With that much data being shared globally via GitHub, it’s important that collaborators have the ability to organize, understand, and pull insights from it. An ETL process can continuously get all your Github data into a data warehouse where trends can be mined over time. Your Github ETL process should capture the following data:
A collaborator is someone on the core development team of the project and has commit access to the main repository of the project. By extracting all of that data into a single place, ETL tools let users take a deeper look at who is contributing what to the project. They can identify MVPs by the number of commits, lines added or changed, where those tweaks are made, and whether areas they’re working on are bug-free.
For any Pull Request, GitHub provides three kinds of comment views: comments on the Pull Request as a whole, comments on a specific line within the Pull Request, and comments on a specific commit within the Pull Request. Collecting comments with ETL and categorizing them can help identify who is actively reviewing code and how often.
Analyzing those discussions can prove useful in all sorts of ways. If comments rapidly grow in a certain area, developers can dedicate their resources to it. That, in turn, can clear up customer support issues stemming from that section of the codebase.
Commits are code updates developers make to a project. Tracking commits can give a sense of who is contributing the most, and where they are putting their efforts.
Frequency, area, and type of maintenance have all sorts of product development implications. If commits go crazy in one area, is it because of a new feature, or is an old one acting up? If it’s the latter, it could be worth the company’s while to build a completely new component.
Identifying squeaky wheels is also important for improving the user experience. The key is to compare commits to customer service issues: If hundreds of new commits are found in an area related to common complaints, it’s worth asking if recent commits might be the root cause.
Pull requests are proposed changes to a repository submitted by a developer and accepted or rejected by a repository's collaborators. These clue other users into the fact that you’ve pushed changes to a certain branch of the software. Collecting data on pulls via ETL can help you see who’s asking for feedback and how often.
Analyzing pull requests helps hold contributors accountable. But more importantly, it ensures that your team is working together effectively.
Pull Request Reviews
Pull request reviews are comments from collaborators on a pull request that approve the changes or request further changes before the pull request is merged.
ETL users can get similar insights from pull request reviews as they can pull requests. How frequently are collaborators providing feedback?

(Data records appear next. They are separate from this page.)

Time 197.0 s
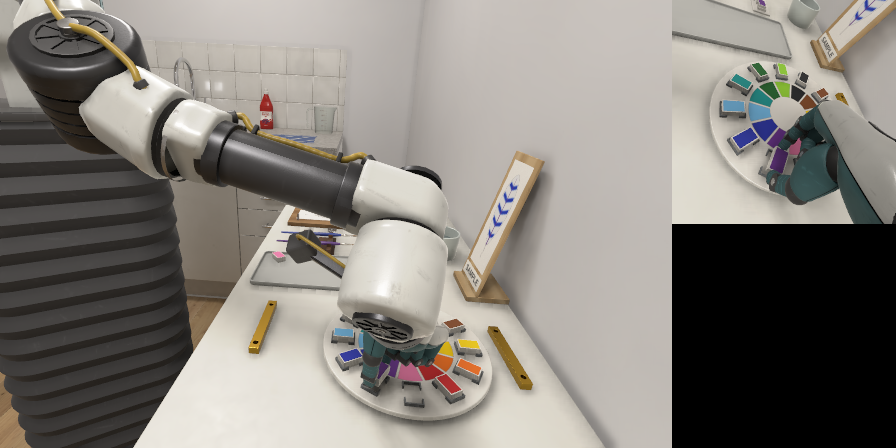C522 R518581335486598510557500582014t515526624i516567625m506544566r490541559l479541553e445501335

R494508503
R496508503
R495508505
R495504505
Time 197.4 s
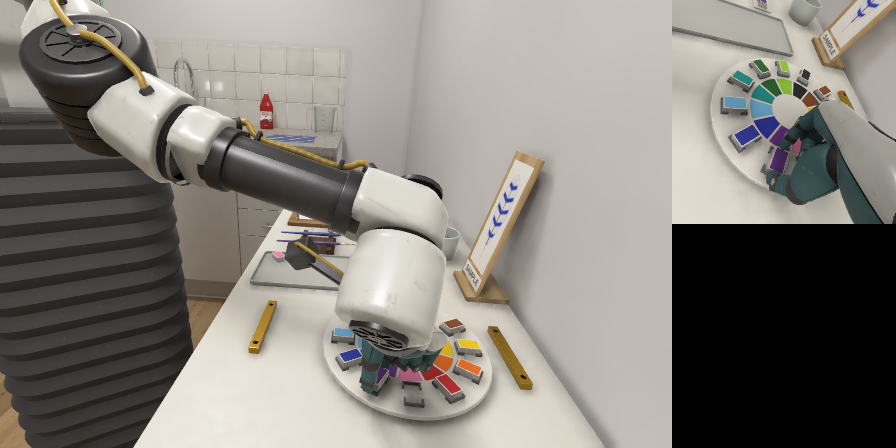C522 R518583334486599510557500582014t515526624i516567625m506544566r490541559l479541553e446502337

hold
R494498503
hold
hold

Often confused with a reviewer, an assignee is a person dedicated to working on a specific issue or pull request. By retrieving information about assignees through ETL, a company can understand who’s working on what issues and over what time frame. As with reviews, that’s critical for understanding workflows and hiring needs.
Github holds all sorts of insights for software developers. But without a tool like ETLrobot to continuously load all your data to your data warehouse, it’s tough to get a true understanding of a software’s performance, how well a team is working together, or the quality of committed code. And a high-level view of those things can make a real bottom-line difference.